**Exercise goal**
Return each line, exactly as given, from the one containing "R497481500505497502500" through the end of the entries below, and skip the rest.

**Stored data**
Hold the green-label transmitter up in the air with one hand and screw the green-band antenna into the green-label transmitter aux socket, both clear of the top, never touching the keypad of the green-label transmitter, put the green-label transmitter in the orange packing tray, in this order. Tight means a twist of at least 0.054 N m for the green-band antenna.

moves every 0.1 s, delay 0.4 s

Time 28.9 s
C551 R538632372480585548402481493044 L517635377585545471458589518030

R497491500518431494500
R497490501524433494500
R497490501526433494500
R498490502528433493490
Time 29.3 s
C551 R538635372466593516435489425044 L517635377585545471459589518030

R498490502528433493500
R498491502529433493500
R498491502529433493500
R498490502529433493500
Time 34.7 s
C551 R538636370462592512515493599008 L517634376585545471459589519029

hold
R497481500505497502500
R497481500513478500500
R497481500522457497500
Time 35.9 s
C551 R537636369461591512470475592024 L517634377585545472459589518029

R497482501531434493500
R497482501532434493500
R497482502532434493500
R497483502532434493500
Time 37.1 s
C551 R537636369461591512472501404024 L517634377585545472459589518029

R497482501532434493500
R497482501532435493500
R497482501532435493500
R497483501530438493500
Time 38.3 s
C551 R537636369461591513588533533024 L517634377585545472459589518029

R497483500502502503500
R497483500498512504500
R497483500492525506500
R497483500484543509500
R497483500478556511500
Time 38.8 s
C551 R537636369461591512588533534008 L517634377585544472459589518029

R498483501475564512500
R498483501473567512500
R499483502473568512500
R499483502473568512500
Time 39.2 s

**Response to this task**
R497481500505497502500
R497481500513478500500
R497481500522457497500
Time 35.9 s
C551 R537636369461591512470475592024 L517634377585545472459589518029

R497482501531434493500
R497482501532434493500
R497482502532434493500
R497483502532434493500
Time 37.1 s
C551 R537636369461591512472501404024 L517634377585545472459589518029

R497482501532434493500
R497482501532435493500
R497482501532435493500
R497483501530438493500
Time 38.3 s
C551 R537636369461591513588533533024 L517634377585545472459589518029

R497483500502502503500
R497483500498512504500
R497483500492525506500
R497483500484543509500
R497483500478556511500
Time 38.8 s
C551 R537636369461591512588533534008 L517634377585544472459589518029

R498483501475564512500
R498483501473567512500
R499483502473568512500
R499483502473568512500
Time 39.2 s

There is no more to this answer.